Acórdão Nº 5009891-17.2021.8.24.0054 do Quinta Câmara de Direito Comercial, 20-10-2022

Número do processo5009891-17.2021.8.24.0054
Data20 Outubro 2022
Tribunal de OrigemTribunal de Justiça de Santa Catarina
ÓrgãoQuinta Câmara de Direito Comercial
Classe processualApelação
Tipo de documentoAcórdão
Apelação Nº 5009891-17.2021.8.24.0054/SC

RELATORA: Desembargadora SORAYA NUNES LINS

APELANTE: RAINILDA HANK (AUTOR) APELADO: BANCO BMG S.A (RÉU)

RELATÓRIO

RAINILDA HANK ajuizou "ação anulatória de contrato de cartão de crédito com reserva de margem consignável c/c obrigação de fazer, restituição de valores em dobro e danos morais" contra BANCO BMG S.A, na qual sustenta que formalizou contrato de empréstimo consignado com o banco réu e, assim, concluiu que o pagamento seria realizado com os descontos mensais diretamente do seu benefício, conforme sistemática de pagamento de empréstimos consignados. No entanto, a instituição financeira realizou operação bancária diversa, com reserva de margem de cartão de crédito, em nítida falha na prestação do serviço.

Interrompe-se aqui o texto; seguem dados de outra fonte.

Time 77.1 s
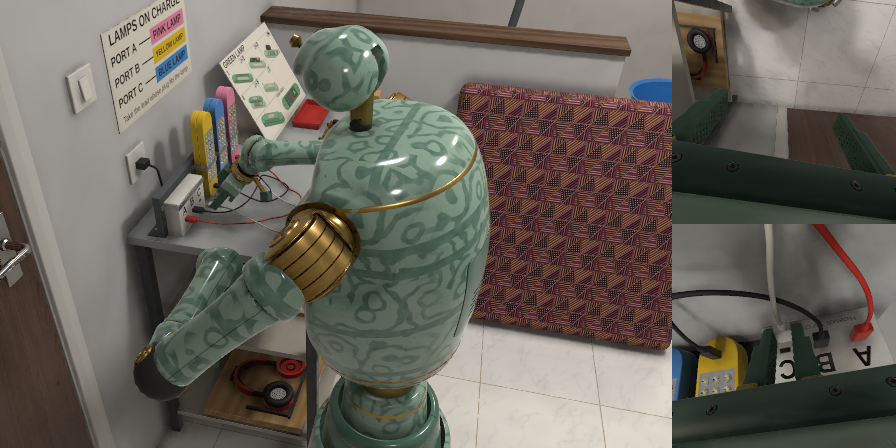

Aduziu que não houve o desbloqueio, tampouco o regular uso do cartão, de modo que a instituição financeira não poderia cobrar ou descontar valores da autora a título de RMC.

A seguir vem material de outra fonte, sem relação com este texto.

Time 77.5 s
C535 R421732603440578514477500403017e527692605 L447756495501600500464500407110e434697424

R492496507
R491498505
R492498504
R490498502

Pugnou, dessa maneira, pela declaração da inexistência da relação jurídica relativa ao empréstimo via cartão de crédito, bem como da reserva de margem consignável (RMC), com a condenação do réu à restituição em dobro dos valores cobrados indevidamente.

Além disso, pleiteou pela condenação do banco réu ao pagamento de indenização por danos morais no importe de R$ 15.000,00 (quinze mil reais), a concessão da assistência judiciária gratuita e a inversão do ônus da prova. Alternativamente, requereu ainda a readequação/conversão do empréstimo de cartão de crédito consignado (RMC) para empréstimo consignado (evento 1, INIC1 - autos de origem).

Recebida a petição inicial, deferiu-se a gratuidade da justiça e a inversão do ônus da prova (evento 4, DESPADEC1).

Citada, a instituição financeira apresentou contestação (evento 12, CONT1) e juntou documentos.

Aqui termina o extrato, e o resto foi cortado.